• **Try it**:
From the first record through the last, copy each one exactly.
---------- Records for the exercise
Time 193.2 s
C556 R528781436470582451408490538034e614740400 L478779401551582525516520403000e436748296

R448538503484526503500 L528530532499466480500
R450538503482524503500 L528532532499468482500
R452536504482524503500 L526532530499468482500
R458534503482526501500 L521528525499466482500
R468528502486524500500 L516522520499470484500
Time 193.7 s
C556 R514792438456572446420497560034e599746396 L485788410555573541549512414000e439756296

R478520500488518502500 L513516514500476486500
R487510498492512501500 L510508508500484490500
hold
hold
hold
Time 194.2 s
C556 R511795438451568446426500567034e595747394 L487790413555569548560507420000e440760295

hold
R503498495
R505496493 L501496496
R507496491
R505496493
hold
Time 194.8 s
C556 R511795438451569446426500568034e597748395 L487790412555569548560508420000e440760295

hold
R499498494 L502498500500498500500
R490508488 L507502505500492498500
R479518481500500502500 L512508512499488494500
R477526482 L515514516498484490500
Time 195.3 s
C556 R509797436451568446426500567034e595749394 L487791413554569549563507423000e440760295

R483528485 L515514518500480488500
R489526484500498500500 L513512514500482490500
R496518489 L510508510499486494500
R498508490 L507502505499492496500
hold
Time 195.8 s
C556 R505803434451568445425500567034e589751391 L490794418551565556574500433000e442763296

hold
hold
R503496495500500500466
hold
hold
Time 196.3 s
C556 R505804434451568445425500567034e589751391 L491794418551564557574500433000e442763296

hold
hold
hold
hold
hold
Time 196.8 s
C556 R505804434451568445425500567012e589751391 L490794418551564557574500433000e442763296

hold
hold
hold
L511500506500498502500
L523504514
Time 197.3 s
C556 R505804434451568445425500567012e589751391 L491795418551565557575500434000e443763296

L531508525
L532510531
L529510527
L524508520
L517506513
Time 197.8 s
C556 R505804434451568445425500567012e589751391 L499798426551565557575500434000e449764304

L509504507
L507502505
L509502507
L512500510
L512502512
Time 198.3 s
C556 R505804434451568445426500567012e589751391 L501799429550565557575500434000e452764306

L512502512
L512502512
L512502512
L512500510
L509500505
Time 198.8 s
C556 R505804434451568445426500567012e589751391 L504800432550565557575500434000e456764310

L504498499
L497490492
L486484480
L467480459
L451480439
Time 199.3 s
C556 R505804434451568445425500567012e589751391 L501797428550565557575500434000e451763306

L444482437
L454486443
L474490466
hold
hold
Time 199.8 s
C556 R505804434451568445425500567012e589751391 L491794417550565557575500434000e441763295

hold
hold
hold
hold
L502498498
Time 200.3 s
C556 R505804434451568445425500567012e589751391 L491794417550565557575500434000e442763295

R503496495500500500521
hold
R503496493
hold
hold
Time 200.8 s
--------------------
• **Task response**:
Time 193.2 s
C556 R528781436470582451408490538034e614740400 L478779401551582525516520403000e436748296

R448538503484526503500 L528530532499466480500
R450538503482524503500 L528532532499468482500
R452536504482524503500 L526532530499468482500
R458534503482526501500 L521528525499466482500
R468528502486524500500 L516522520499470484500
Time 193.7 s
C556 R514792438456572446420497560034e599746396 L485788410555573541549512414000e439756296

R478520500488518502500 L513516514500476486500
R487510498492512501500 L510508508500484490500
hold
hold
hold
Time 194.2 s
C556 R511795438451568446426500567034e595747394 L487790413555569548560507420000e440760295

hold
R503498495
R505496493 L501496496
R507496491
R505496493
hold
Time 194.8 s
C556 R511795438451569446426500568034e597748395 L487790412555569548560508420000e440760295

hold
R499498494 L502498500500498500500
R490508488 L507502505500492498500
R479518481500500502500 L512508512499488494500
R477526482 L515514516498484490500
Time 195.3 s
C556 R509797436451568446426500567034e595749394 L487791413554569549563507423000e440760295

R483528485 L515514518500480488500
R489526484500498500500 L513512514500482490500
R496518489 L510508510499486494500
R498508490 L507502505499492496500
hold
Time 195.8 s
C556 R505803434451568445425500567034e589751391 L490794418551565556574500433000e442763296

hold
hold
R503496495500500500466
hold
hold
Time 196.3 s
C556 R505804434451568445425500567034e589751391 L491794418551564557574500433000e442763296

hold
hold
hold
hold
hold
Time 196.8 s
C556 R505804434451568445425500567012e589751391 L490794418551564557574500433000e442763296

hold
hold
hold
L511500506500498502500
L523504514
Time 197.3 s
C556 R505804434451568445425500567012e589751391 L491795418551565557575500434000e443763296

L531508525
L532510531
L529510527
L524508520
L517506513
Time 197.8 s
C556 R505804434451568445425500567012e589751391 L499798426551565557575500434000e449764304

L509504507
L507502505
L509502507
L512500510
L512502512
Time 198.3 s
C556 R505804434451568445426500567012e589751391 L501799429550565557575500434000e452764306

L512502512
L512502512
L512502512
L512500510
L509500505
Time 198.8 s
C556 R505804434451568445426500567012e589751391 L504800432550565557575500434000e456764310

L504498499
L497490492
L486484480
L467480459
L451480439
Time 199.3 s
C556 R505804434451568445425500567012e589751391 L501797428550565557575500434000e451763306

L444482437
L454486443
L474490466
hold
hold
Time 199.8 s
C556 R505804434451568445425500567012e589751391 L491794417550565557575500434000e441763295

hold
hold
hold
hold
L502498498
Time 200.3 s
C556 R505804434451568445425500567012e589751391 L491794417550565557575500434000e442763295

R503496495500500500521
hold
R503496493
hold
hold
Time 200.8 s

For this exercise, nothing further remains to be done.